Why are we interested in using the Bhattacharrya distance to measure differences in high-dimensional space? In high-dimensional space, the intuitive notion of Euclidean distance between points breaks down, necessiting a different metric to measure distances. The Bhattacharrya distance can overcome this problem by measuring the distance between two non-normal probability distributions in high-dimensional space. See [Aggarwal et al](https://link.springer.com/chapter/10.1007/3-540-44503-X_27) for further reading.

Here, we outline a basic use case for distdimscr. We have two sets of 3 samples, with the first set derived from the peripheral blood of healthy donors and the second set derived from tonsil tissues from patients undergoing tonsillectomy.
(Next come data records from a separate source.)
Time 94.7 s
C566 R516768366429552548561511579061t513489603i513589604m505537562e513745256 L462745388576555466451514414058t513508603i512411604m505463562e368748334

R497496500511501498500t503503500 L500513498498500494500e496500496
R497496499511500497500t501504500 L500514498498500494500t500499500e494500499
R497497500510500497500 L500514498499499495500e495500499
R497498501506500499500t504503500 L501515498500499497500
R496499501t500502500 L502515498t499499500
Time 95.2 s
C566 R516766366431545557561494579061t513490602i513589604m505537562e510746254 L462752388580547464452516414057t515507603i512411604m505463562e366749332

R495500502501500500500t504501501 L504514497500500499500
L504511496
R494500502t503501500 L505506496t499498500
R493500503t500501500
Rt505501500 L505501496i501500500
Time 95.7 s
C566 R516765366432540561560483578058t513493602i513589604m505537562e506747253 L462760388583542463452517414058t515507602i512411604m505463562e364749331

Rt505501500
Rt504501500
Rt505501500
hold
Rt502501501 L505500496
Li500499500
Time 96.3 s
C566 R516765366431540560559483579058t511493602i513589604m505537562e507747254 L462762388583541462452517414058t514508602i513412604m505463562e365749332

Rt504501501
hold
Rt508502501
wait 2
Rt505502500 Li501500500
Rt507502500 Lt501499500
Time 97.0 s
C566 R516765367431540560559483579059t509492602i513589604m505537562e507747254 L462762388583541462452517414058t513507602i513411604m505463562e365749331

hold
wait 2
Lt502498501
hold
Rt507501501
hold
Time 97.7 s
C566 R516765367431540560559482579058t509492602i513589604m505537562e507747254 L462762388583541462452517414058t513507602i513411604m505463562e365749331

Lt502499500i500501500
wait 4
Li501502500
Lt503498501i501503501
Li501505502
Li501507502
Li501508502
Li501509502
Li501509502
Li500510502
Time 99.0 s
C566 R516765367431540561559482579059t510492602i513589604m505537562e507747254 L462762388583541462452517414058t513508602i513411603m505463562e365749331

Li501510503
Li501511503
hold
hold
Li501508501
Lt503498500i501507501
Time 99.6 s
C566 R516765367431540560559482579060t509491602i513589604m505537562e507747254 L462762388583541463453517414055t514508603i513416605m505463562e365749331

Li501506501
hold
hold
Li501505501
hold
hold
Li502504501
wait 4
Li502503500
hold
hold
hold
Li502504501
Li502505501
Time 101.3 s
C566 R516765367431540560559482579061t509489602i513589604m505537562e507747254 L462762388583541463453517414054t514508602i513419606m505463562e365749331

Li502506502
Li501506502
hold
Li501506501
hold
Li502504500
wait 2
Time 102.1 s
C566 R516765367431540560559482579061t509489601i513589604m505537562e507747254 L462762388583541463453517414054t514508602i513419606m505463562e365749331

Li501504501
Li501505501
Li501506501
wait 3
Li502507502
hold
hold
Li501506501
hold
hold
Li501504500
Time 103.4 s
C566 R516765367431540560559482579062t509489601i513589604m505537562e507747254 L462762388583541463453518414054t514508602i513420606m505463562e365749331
Let's say we want to quantify the difference in transcriptional signatures between the same immune cells in peripheral blood and tonsils (e.g. how different are CD4+ T cells in peripheral blood versus tonsil). distdimistscr lets us readily quantify these similiatires and differences between populations in these different tissues as outline below.

The Bhattacharrya distance approach has been implemented in several single-cell RNAseq papers, first by [Azizi et al, Cell 2018](https://pubmed.ncbi.nlm.nih.gov/29961579/) and also by [Cillo et al, Immunity 2020](https://pubmed.ncbi.nlm.nih.gov/31924475/).

```{r example}
# Load distdimscr
library(distdimscr)
library(ggplot2)

# Check out UMAP of peripheral blood and tonsil with cell types identified
# Have a look at data-raw for sample acquisition and pre-processing

overall.data <- cbind(overall.umap,overall.metadata)

ggplot(overall.data,aes(x=UMAP_1,y=UMAP_2,colour=cell_types)) +
  geom_point() +
  theme_bw() +
  facet_wrap(~sample_type)

# Check out cell numbers in each sample
knitr::kable(table(overall.data$sample_type,overall.data$cell_types))

# We should only compare cells that are present in both samples
# We will keep B cells, CD4 cells, and CD8 cells
b.cells.tonsil <- rownames(overall.data)[overall.data$cell_types=="B cells" & overall.data$sample_type=="Tonsil"]
b.cells.pbmc <- rownames(overall.data)[overall.data$cell_types=="B cells" & overall.data$sample_type=="PBMC"]

# We have pre-extracted the PCA embeddings from our pre-processed Seurat object
# Let's subset to the cell types identified above
tonsil.b.cells.pca <- overall.pca[b.cells.tonsil,]
pbmc.b.cells.pca <- overall.pca[b.cells.pbmc,]

# Compare tonsil B cells and PBMC B cells - subsample 100 times

bhatt.dist <- bhatt.dist.rand <- vector("logical",length=100)
set.seed("0222")

for (i in 1:100) {

  bhatt.dist[[i]] <- dim_dist(embed_mat_x=tonsil.b.cells.pca,embed_mat_y=pbmc.b.cells.pca,dims_use=1:10,num_cells_sample=100,distance_metric="bhatt_dist",random_sample=FALSE)

  bhatt.dist.rand[[i]] <- dim_dist(embed_mat_x=tonsil.b.cells.pca,embed_mat_y=pbmc.b.cells.pca,dims_use=1:10,num_cells_sample=100,distance_metric="bhatt_dist",random_sample=TRUE)

}

# Combine the results and plot
bhatt.dist <- data.frame(B.cells.distance=bhatt.dist,comparison="real")
bhatt.dist.rand <- data.frame(B.cells.distance=bhatt.dist.rand,comparison="random")

bhatt.res <- rbind(bhatt.dist,bhatt.dist.rand)

ggplot(bhatt.res,aes(x=comparison,y=B.cells.distance)) +
  geom_boxplot(outlier.shape=NA) +
  geom_jitter(size=0.5) +
  theme_bw() +
  xlab("Comparison type") +
  ylab("Bhattacharrya distance")

```

## Recommendations for use

When selecting principal components for inclusison, it is best to select those that explain a signifcant amount of the variance. Here, we selected 10 as a simple use case. Also the number of cells to subset per sample can be thought of as a hyperparameter. While not strictly necessary to subsample, it gives a sense of the underlying distributions that contribute to the high-dimensional differences in distance between the samples.

## Future features

In further iterations of this package, we could include additional functions for direct interaction with Seurat objects and easy ways to measure the distances between multiple cell types.